= John Everard (preacher) =

English preacher and philosopher

John Everard (1584?–1641) was an English preacher and author. He was also a Familist, hermetic thinker, Neoplatonist, and alchemist. He is known for his translations of mystical and hermetic literature.

==Life==
He graduated B.A, at Clare College, Cambridge in 1600, M.A. in 1607, and D.D in 1619. He was lecturer at St Martin in the Fields from 1618. He was imprisoned, twice in a short space of time, for preaching about Spanish cruelties, as a way of commenting against the Spanish Match.

He was later chaplain to Henry Rich, 1st Earl of Holland, and a religious radical pursuing his own beliefs.

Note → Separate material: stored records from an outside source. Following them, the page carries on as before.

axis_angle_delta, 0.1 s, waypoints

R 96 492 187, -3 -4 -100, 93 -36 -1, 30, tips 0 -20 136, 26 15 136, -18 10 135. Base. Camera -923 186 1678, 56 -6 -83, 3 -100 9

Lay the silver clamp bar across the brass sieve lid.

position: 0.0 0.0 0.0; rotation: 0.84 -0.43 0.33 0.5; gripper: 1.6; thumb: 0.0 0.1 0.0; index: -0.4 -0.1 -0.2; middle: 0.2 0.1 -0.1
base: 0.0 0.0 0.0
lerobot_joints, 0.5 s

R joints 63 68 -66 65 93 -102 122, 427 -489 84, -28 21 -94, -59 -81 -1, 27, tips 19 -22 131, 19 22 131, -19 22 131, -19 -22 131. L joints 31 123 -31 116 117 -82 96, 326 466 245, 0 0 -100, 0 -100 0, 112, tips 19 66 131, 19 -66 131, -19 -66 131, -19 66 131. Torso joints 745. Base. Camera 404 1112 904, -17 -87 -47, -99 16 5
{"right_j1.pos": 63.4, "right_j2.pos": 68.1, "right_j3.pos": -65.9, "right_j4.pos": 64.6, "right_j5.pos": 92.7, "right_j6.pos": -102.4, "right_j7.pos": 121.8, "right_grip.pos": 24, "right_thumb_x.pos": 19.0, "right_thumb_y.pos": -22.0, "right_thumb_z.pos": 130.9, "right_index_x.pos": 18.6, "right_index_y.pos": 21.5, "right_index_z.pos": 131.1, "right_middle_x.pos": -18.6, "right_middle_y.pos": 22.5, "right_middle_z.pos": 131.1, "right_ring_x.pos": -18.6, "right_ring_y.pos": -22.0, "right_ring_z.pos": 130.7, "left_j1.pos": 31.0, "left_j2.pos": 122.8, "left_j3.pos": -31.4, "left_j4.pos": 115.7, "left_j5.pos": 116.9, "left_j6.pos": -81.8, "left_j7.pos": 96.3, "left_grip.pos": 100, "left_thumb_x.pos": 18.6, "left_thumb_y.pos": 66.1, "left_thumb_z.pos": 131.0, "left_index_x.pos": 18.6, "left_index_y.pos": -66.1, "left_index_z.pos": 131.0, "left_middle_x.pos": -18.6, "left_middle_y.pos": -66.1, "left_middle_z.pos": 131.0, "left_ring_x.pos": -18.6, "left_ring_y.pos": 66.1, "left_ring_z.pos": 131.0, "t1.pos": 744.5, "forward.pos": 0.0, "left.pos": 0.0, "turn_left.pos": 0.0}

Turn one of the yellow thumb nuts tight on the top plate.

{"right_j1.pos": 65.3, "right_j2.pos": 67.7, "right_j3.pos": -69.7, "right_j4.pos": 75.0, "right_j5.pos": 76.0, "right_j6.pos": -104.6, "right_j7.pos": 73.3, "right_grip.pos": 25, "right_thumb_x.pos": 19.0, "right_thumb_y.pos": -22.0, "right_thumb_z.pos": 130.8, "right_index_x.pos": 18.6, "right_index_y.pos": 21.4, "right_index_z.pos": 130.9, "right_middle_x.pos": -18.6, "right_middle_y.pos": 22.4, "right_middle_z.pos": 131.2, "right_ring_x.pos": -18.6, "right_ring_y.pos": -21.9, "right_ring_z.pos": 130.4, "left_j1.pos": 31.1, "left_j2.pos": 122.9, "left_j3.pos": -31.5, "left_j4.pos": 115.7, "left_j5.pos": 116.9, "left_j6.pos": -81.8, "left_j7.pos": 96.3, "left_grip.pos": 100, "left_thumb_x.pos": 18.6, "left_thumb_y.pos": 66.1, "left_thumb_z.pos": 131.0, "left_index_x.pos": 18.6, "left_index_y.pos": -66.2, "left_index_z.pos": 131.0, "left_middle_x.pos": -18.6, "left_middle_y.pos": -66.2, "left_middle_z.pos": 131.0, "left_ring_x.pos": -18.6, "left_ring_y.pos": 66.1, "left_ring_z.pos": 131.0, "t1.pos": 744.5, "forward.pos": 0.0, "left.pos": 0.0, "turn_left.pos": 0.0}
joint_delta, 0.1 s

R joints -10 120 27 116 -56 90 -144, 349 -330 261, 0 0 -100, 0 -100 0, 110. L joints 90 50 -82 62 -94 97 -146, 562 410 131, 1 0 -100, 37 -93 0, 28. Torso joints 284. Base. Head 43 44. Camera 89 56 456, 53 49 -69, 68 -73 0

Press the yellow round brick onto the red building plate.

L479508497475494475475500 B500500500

He lived for some years with the furnace-maker William White, and during the 1620s was in touch with Robert Fludd; he possessed copied manuscripts of Nicholas Hill. He was a friend of Roger Brereley the Grindletonian, and was praised by John Webster. He was brought before the Court of High Commission in 1636, when he was vicar of Fairstead, Essex, and charged with various heresies: Familism, Antinomianism, Anabaptism. He was fined heavily. On a second occasion, in 1640, he recanted his spiritualist beliefs.

His sermons, published posthumously, are between Martin Marprelate and Richard Overton in style. In the preface by Rapha Harford to Some Gospel-treasures Opened, the publisher places Evarard centrally on two axes, rationalist-formalist and Familist-Ranter.

==Translations==
- Theologia Germanica - it is now disputed that Everard was responsible for the English translation.
- Of the Tree of Knowledge of Good and Evil by Sebastian Franck
- De Docta Ignorantia by Nicholas of Cusa, made in the 1620s, published 1650
- Johann Tauler
- Corpus Hermeticum, published 1650; he provided commentary, left in manuscript. The first edition covered the Pimander; the second in 1657 added the Asclepius.